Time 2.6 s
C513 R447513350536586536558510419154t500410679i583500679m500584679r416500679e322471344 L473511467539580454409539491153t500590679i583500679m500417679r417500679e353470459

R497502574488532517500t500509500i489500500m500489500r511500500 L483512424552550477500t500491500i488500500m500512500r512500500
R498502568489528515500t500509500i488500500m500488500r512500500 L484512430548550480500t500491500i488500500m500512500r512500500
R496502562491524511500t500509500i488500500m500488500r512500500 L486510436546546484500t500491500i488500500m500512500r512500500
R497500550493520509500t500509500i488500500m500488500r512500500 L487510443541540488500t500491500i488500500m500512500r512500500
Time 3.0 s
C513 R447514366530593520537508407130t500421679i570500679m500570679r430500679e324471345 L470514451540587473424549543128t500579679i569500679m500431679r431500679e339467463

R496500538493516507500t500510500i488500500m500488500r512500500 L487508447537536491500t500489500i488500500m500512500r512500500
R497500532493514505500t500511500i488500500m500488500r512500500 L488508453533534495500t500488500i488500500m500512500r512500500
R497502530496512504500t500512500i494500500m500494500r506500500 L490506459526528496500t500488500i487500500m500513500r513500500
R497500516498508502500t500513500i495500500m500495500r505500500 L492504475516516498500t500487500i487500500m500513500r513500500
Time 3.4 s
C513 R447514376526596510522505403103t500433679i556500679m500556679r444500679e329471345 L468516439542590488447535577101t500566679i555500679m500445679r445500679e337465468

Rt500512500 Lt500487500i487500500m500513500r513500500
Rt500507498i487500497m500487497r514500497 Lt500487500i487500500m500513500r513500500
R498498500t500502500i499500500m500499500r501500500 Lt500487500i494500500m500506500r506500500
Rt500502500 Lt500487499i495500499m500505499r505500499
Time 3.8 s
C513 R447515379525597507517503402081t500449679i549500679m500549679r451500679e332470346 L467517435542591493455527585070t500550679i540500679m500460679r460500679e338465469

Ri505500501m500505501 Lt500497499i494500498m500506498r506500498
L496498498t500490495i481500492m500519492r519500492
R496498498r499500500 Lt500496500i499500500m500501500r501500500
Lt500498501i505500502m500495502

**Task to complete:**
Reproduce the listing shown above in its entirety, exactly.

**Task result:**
Time 2.6 s
C513 R447513350536586536558510419154t500410679i583500679m500584679r416500679e322471344 L473511467539580454409539491153t500590679i583500679m500417679r417500679e353470459

R497502574488532517500t500509500i489500500m500489500r511500500 L483512424552550477500t500491500i488500500m500512500r512500500
R498502568489528515500t500509500i488500500m500488500r512500500 L484512430548550480500t500491500i488500500m500512500r512500500
R496502562491524511500t500509500i488500500m500488500r512500500 L486510436546546484500t500491500i488500500m500512500r512500500
R497500550493520509500t500509500i488500500m500488500r512500500 L487510443541540488500t500491500i488500500m500512500r512500500
Time 3.0 s
C513 R447514366530593520537508407130t500421679i570500679m500570679r430500679e324471345 L470514451540587473424549543128t500579679i569500679m500431679r431500679e339467463

R496500538493516507500t500510500i488500500m500488500r512500500 L487508447537536491500t500489500i488500500m500512500r512500500
R497500532493514505500t500511500i488500500m500488500r512500500 L488508453533534495500t500488500i488500500m500512500r512500500
R497502530496512504500t500512500i494500500m500494500r506500500 L490506459526528496500t500488500i487500500m500513500r513500500
R497500516498508502500t500513500i495500500m500495500r505500500 L492504475516516498500t500487500i487500500m500513500r513500500
Time 3.4 s
C513 R447514376526596510522505403103t500433679i556500679m500556679r444500679e329471345 L468516439542590488447535577101t500566679i555500679m500445679r445500679e337465468

Rt500512500 Lt500487500i487500500m500513500r513500500
Rt500507498i487500497m500487497r514500497 Lt500487500i487500500m500513500r513500500
R498498500t500502500i499500500m500499500r501500500 Lt500487500i494500500m500506500r506500500
Rt500502500 Lt500487499i495500499m500505499r505500499
Time 3.8 s
C513 R447515379525597507517503402081t500449679i549500679m500549679r451500679e332470346 L467517435542591493455527585070t500550679i540500679m500460679r460500679e338465469

Ri505500501m500505501 Lt500497499i494500498m500506498r506500498
L496498498t500490495i481500492m500519492r519500492
R496498498r499500500 Lt500496500i499500500m500501500r501500500
Lt500498501i505500502m500495502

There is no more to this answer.